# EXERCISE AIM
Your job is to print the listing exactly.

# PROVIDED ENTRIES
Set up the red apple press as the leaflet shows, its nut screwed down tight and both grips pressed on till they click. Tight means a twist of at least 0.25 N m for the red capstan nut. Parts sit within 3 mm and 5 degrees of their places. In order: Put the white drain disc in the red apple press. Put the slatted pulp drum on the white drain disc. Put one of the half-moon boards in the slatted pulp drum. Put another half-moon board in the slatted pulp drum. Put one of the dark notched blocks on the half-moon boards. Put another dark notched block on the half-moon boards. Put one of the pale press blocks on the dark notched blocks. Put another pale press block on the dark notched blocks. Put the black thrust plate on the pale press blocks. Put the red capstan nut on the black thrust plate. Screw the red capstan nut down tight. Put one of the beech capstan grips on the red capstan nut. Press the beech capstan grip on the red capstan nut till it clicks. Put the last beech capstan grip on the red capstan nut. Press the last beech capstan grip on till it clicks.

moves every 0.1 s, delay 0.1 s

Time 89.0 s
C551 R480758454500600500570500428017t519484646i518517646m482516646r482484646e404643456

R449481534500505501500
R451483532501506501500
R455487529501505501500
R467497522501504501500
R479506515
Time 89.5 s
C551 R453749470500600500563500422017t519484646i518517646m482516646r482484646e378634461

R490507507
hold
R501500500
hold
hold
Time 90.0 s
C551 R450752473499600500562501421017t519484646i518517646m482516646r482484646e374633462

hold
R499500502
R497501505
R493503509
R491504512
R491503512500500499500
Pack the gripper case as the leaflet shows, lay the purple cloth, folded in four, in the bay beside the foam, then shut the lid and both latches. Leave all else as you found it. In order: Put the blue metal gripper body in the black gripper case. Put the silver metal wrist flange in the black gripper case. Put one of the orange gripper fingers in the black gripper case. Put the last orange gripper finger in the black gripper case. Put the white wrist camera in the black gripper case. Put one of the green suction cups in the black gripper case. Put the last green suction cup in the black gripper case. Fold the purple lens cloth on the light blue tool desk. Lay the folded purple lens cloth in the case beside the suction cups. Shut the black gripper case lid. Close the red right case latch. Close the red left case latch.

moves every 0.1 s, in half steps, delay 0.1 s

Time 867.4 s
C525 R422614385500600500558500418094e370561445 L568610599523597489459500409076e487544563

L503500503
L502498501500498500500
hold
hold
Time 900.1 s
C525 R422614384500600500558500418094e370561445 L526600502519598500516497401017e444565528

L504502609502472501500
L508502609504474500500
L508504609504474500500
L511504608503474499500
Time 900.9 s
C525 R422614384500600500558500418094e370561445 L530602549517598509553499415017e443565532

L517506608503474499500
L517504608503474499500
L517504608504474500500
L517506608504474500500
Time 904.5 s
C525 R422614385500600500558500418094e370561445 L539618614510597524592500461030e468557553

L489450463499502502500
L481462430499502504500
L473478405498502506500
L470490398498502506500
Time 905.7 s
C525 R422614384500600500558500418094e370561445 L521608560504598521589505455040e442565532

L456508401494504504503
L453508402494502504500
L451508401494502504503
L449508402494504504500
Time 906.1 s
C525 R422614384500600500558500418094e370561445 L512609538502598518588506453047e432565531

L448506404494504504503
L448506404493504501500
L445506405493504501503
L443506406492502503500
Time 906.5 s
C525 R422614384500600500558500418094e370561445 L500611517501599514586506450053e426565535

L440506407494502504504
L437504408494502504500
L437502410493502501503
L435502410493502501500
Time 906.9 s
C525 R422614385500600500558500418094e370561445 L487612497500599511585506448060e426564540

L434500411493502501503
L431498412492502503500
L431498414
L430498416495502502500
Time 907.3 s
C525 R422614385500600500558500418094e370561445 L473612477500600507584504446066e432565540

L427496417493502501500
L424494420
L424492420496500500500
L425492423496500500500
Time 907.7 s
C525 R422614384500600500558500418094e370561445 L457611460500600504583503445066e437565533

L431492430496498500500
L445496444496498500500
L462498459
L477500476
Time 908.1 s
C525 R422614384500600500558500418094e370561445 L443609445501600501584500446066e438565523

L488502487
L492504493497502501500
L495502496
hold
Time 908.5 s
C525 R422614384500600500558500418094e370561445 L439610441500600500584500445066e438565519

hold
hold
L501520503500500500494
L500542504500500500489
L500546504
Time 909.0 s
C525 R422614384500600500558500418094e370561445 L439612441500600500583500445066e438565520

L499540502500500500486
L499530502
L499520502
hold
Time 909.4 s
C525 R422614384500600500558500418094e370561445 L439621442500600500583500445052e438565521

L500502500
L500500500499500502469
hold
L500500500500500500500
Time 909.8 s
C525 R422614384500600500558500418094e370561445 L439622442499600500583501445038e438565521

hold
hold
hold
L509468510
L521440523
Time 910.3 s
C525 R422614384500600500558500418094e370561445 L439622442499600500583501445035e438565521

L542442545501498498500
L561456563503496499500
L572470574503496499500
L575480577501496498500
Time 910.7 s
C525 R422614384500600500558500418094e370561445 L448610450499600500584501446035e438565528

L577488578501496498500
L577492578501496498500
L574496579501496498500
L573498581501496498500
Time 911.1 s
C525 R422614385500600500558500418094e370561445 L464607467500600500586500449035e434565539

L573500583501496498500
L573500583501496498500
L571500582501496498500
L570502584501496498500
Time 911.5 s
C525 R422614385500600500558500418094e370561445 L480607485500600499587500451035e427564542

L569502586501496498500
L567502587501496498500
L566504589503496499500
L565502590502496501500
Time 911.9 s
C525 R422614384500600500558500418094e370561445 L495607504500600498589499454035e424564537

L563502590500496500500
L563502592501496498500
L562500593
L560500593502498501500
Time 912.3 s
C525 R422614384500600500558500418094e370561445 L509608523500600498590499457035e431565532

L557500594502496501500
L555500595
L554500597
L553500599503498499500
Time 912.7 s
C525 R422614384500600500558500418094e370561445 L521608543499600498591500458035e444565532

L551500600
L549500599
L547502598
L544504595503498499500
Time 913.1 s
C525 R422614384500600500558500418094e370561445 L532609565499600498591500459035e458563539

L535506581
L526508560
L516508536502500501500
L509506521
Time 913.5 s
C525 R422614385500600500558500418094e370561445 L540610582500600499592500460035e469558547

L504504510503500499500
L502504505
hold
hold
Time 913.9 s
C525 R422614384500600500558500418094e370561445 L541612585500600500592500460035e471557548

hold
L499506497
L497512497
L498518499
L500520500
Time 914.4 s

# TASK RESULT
Set up the red apple press as the leaflet shows, its nut screwed down tight and both grips pressed on till they click. Tight means a twist of at least 0.25 N m for the red capstan nut. Parts sit within 3 mm and 5 degrees of their places. In order: Put the white drain disc in the red apple press. Put the slatted pulp drum on the white drain disc. Put one of the half-moon boards in the slatted pulp drum. Put another half-moon board in the slatted pulp drum. Put one of the dark notched blocks on the half-moon boards. Put another dark notched block on the half-moon boards. Put one of the pale press blocks on the dark notched blocks. Put another pale press block on the dark notched blocks. Put the black thrust plate on the pale press blocks. Put the red capstan nut on the black thrust plate. Screw the red capstan nut down tight. Put one of the beech capstan grips on the red capstan nut. Press the beech capstan grip on the red capstan nut till it clicks. Put the last beech capstan grip on the red capstan nut. Press the last beech capstan grip on till it clicks.

moves every 0.1 s, delay 0.1 s

Time 89.0 s
C551 R480758454500600500570500428017t519484646i518517646m482516646r482484646e404643456

R449481534500505501500
R451483532501506501500
R455487529501505501500
R467497522501504501500
R479506515
Time 89.5 s
C551 R453749470500600500563500422017t519484646i518517646m482516646r482484646e378634461

R490507507
hold
R501500500
hold
hold
Time 90.0 s
C551 R450752473499600500562501421017t519484646i518517646m482516646r482484646e374633462

hold
R499500502
R497501505
R493503509
R491504512
R491503512500500499500
Pack the gripper case as the leaflet shows, lay the purple cloth, folded in four, in the bay beside the foam, then shut the lid and both latches. Leave all else as you found it. In order: Put the blue metal gripper body in the black gripper case. Put the silver metal wrist flange in the black gripper case. Put one of the orange gripper fingers in the black gripper case. Put the last orange gripper finger in the black gripper case. Put the white wrist camera in the black gripper case. Put one of the green suction cups in the black gripper case. Put the last green suction cup in the black gripper case. Fold the purple lens cloth on the light blue tool desk. Lay the folded purple lens cloth in the case beside the suction cups. Shut the black gripper case lid. Close the red right case latch. Close the red left case latch.

moves every 0.1 s, in half steps, delay 0.1 s

Time 867.4 s
C525 R422614385500600500558500418094e370561445 L568610599523597489459500409076e487544563

L503500503
L502498501500498500500
hold
hold
Time 900.1 s
C525 R422614384500600500558500418094e370561445 L526600502519598500516497401017e444565528

L504502609502472501500
L508502609504474500500
L508504609504474500500
L511504608503474499500
Time 900.9 s
C525 R422614384500600500558500418094e370561445 L530602549517598509553499415017e443565532

L517506608503474499500
L517504608503474499500
L517504608504474500500
L517506608504474500500
Time 904.5 s
C525 R422614385500600500558500418094e370561445 L539618614510597524592500461030e468557553

L489450463499502502500
L481462430499502504500
L473478405498502506500
L470490398498502506500
Time 905.7 s
C525 R422614384500600500558500418094e370561445 L521608560504598521589505455040e442565532

L456508401494504504503
L453508402494502504500
L451508401494502504503
L449508402494504504500
Time 906.1 s
C525 R422614384500600500558500418094e370561445 L512609538502598518588506453047e432565531

L448506404494504504503
L448506404493504501500
L445506405493504501503
L443506406492502503500
Time 906.5 s
C525 R422614384500600500558500418094e370561445 L500611517501599514586506450053e426565535

L440506407494502504504
L437504408494502504500
L437502410493502501503
L435502410493502501500
Time 906.9 s
C525 R422614385500600500558500418094e370561445 L487612497500599511585506448060e426564540

L434500411493502501503
L431498412492502503500
L431498414
L430498416495502502500
Time 907.3 s
C525 R422614385500600500558500418094e370561445 L473612477500600507584504446066e432565540

L427496417493502501500
L424494420
L424492420496500500500
L425492423496500500500
Time 907.7 s
C525 R422614384500600500558500418094e370561445 L457611460500600504583503445066e437565533

L431492430496498500500
L445496444496498500500
L462498459
L477500476
Time 908.1 s
C525 R422614384500600500558500418094e370561445 L443609445501600501584500446066e438565523

L488502487
L492504493497502501500
L495502496
hold
Time 908.5 s
C525 R422614384500600500558500418094e370561445 L439610441500600500584500445066e438565519

hold
hold
L501520503500500500494
L500542504500500500489
L500546504
Time 909.0 s
C525 R422614384500600500558500418094e370561445 L439612441500600500583500445066e438565520

L499540502500500500486
L499530502
L499520502
hold
Time 909.4 s
C525 R422614384500600500558500418094e370561445 L439621442500600500583500445052e438565521

L500502500
L500500500499500502469
hold
L500500500500500500500
Time 909.8 s
C525 R422614384500600500558500418094e370561445 L439622442499600500583501445038e438565521

hold
hold
hold
L509468510
L521440523
Time 910.3 s
C525 R422614384500600500558500418094e370561445 L439622442499600500583501445035e438565521

L542442545501498498500
L561456563503496499500
L572470574503496499500
L575480577501496498500
Time 910.7 s
C525 R422614384500600500558500418094e370561445 L448610450499600500584501446035e438565528

L577488578501496498500
L577492578501496498500
L574496579501496498500
L573498581501496498500
Time 911.1 s
C525 R422614385500600500558500418094e370561445 L464607467500600500586500449035e434565539

L573500583501496498500
L573500583501496498500
L571500582501496498500
L570502584501496498500
Time 911.5 s
C525 R422614385500600500558500418094e370561445 L480607485500600499587500451035e427564542

L569502586501496498500
L567502587501496498500
L566504589503496499500
L565502590502496501500
Time 911.9 s
C525 R422614384500600500558500418094e370561445 L495607504500600498589499454035e424564537

L563502590500496500500
L563502592501496498500
L562500593
L560500593502498501500
Time 912.3 s
C525 R422614384500600500558500418094e370561445 L509608523500600498590499457035e431565532

L557500594502496501500
L555500595
L554500597
L553500599503498499500
Time 912.7 s
C525 R422614384500600500558500418094e370561445 L521608543499600498591500458035e444565532

L551500600
L549500599
L547502598
L544504595503498499500
Time 913.1 s
C525 R422614384500600500558500418094e370561445 L532609565499600498591500459035e458563539

L535506581
L526508560
L516508536502500501500
L509506521
Time 913.5 s
C525 R422614385500600500558500418094e370561445 L540610582500600499592500460035e469558547

L504504510503500499500
L502504505
hold
hold
Time 913.9 s
C525 R422614384500600500558500418094e370561445 L541612585500600500592500460035e471557548

hold
L499506497
L497512497
L498518499
L500520500
Time 914.4 s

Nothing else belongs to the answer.